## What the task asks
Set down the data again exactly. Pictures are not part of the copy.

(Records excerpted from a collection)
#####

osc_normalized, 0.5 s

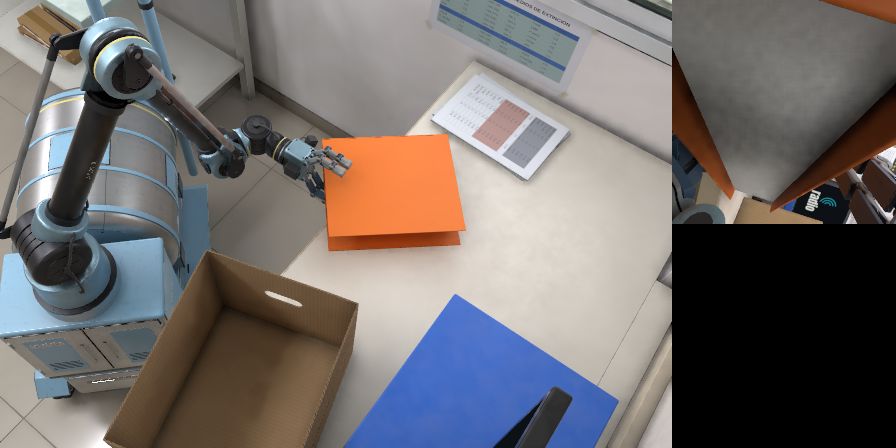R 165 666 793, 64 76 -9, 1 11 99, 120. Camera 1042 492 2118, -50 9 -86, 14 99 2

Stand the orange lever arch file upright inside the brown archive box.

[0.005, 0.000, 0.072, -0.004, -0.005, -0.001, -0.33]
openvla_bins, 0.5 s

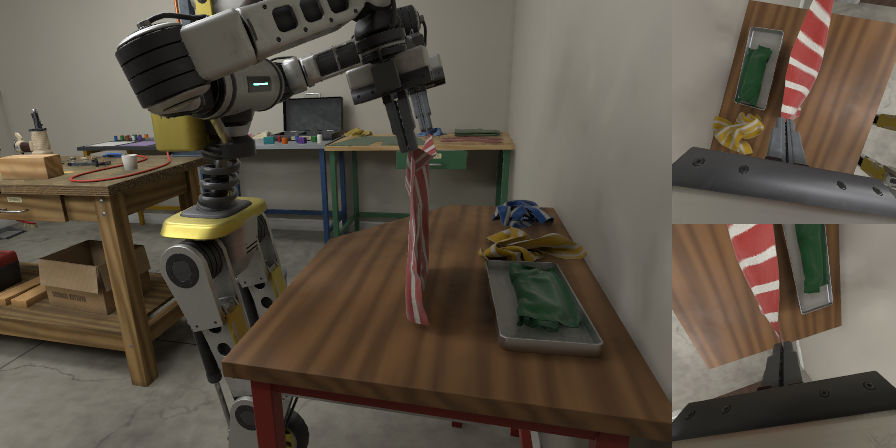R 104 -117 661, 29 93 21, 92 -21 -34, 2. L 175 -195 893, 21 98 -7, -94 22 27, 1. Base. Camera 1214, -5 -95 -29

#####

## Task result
osc_normalized, 0.5 s

R 165 666 793, 64 76 -9, 1 11 99, 120. Camera 1042 492 2118, -50 9 -86, 14 99 2

Stand the orange lever arch file upright inside the brown archive box.

[0.005, 0.000, 0.072, -0.004, -0.005, -0.001, -0.33]
openvla_bins, 0.5 s

R 104 -117 661, 29 93 21, 92 -21 -34, 2. L 175 -195 893, 21 98 -7, -94 22 27, 1. Base. Camera 1214, -5 -95 -29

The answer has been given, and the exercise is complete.